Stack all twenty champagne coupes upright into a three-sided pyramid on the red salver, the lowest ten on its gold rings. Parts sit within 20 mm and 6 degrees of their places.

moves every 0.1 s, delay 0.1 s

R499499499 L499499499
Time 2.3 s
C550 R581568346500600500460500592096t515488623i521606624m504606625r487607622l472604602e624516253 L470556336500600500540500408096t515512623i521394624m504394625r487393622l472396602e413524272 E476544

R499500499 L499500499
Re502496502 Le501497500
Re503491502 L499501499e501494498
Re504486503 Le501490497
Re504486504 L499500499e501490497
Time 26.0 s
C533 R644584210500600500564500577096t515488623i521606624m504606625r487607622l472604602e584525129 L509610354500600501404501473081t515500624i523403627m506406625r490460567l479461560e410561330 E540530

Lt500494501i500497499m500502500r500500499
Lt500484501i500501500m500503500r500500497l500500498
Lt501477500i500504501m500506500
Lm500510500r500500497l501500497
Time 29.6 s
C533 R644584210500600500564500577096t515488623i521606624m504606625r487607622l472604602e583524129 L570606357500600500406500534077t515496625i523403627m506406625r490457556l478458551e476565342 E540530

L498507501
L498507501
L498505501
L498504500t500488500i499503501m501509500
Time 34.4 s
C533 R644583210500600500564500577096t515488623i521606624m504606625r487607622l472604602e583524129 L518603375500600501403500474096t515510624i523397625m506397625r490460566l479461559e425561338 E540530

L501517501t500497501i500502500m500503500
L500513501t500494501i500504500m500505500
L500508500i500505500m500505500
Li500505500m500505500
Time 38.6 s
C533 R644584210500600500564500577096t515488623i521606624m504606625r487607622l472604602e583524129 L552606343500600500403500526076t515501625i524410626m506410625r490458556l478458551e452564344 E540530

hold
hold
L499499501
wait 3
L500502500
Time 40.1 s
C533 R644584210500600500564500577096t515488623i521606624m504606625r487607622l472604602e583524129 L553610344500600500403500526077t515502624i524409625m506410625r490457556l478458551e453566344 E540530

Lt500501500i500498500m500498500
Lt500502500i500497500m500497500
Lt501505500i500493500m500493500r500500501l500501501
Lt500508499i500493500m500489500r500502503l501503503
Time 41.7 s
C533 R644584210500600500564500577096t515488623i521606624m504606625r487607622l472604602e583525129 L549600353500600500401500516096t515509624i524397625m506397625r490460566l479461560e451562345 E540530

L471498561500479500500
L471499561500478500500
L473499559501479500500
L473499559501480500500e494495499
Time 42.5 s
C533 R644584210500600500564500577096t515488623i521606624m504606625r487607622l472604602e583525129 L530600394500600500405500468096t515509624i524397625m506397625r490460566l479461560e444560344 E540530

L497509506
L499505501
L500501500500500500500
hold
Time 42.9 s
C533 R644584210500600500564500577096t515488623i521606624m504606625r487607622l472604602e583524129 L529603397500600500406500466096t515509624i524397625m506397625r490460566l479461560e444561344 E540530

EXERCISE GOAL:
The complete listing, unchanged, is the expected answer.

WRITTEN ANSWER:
Stack all twenty champagne coupes upright into a three-sided pyramid on the red salver, the lowest ten on its gold rings. Parts sit within 20 mm and 6 degrees of their places.

moves every 0.1 s, delay 0.1 s

R499499499 L499499499
Time 2.3 s
C550 R581568346500600500460500592096t515488623i521606624m504606625r487607622l472604602e624516253 L470556336500600500540500408096t515512623i521394624m504394625r487393622l472396602e413524272 E476544

R499500499 L499500499
Re502496502 Le501497500
Re503491502 L499501499e501494498
Re504486503 Le501490497
Re504486504 L499500499e501490497
Time 26.0 s
C533 R644584210500600500564500577096t515488623i521606624m504606625r487607622l472604602e584525129 L509610354500600501404501473081t515500624i523403627m506406625r490460567l479461560e410561330 E540530

Lt500494501i500497499m500502500r500500499
Lt500484501i500501500m500503500r500500497l500500498
Lt501477500i500504501m500506500
Lm500510500r500500497l501500497
Time 29.6 s
C533 R644584210500600500564500577096t515488623i521606624m504606625r487607622l472604602e583524129 L570606357500600500406500534077t515496625i523403627m506406625r490457556l478458551e476565342 E540530

L498507501
L498507501
L498505501
L498504500t500488500i499503501m501509500
Time 34.4 s
C533 R644583210500600500564500577096t515488623i521606624m504606625r487607622l472604602e583524129 L518603375500600501403500474096t515510624i523397625m506397625r490460566l479461559e425561338 E540530

L501517501t500497501i500502500m500503500
L500513501t500494501i500504500m500505500
L500508500i500505500m500505500
Li500505500m500505500
Time 38.6 s
C533 R644584210500600500564500577096t515488623i521606624m504606625r487607622l472604602e583524129 L552606343500600500403500526076t515501625i524410626m506410625r490458556l478458551e452564344 E540530

hold
hold
L499499501
wait 3
L500502500
Time 40.1 s
C533 R644584210500600500564500577096t515488623i521606624m504606625r487607622l472604602e583524129 L553610344500600500403500526077t515502624i524409625m506410625r490457556l478458551e453566344 E540530

Lt500501500i500498500m500498500
Lt500502500i500497500m500497500
Lt501505500i500493500m500493500r500500501l500501501
Lt500508499i500493500m500489500r500502503l501503503
Time 41.7 s
C533 R644584210500600500564500577096t515488623i521606624m504606625r487607622l472604602e583525129 L549600353500600500401500516096t515509624i524397625m506397625r490460566l479461560e451562345 E540530

L471498561500479500500
L471499561500478500500
L473499559501479500500
L473499559501480500500e494495499
Time 42.5 s
C533 R644584210500600500564500577096t515488623i521606624m504606625r487607622l472604602e583525129 L530600394500600500405500468096t515509624i524397625m506397625r490460566l479461560e444560344 E540530

L497509506
L499505501
L500501500500500500500
hold
Time 42.9 s
C533 R644584210500600500564500577096t515488623i521606624m504606625r487607622l472604602e583524129 L529603397500600500406500466096t515509624i524397625m506397625r490460566l479461560e444561344 E540530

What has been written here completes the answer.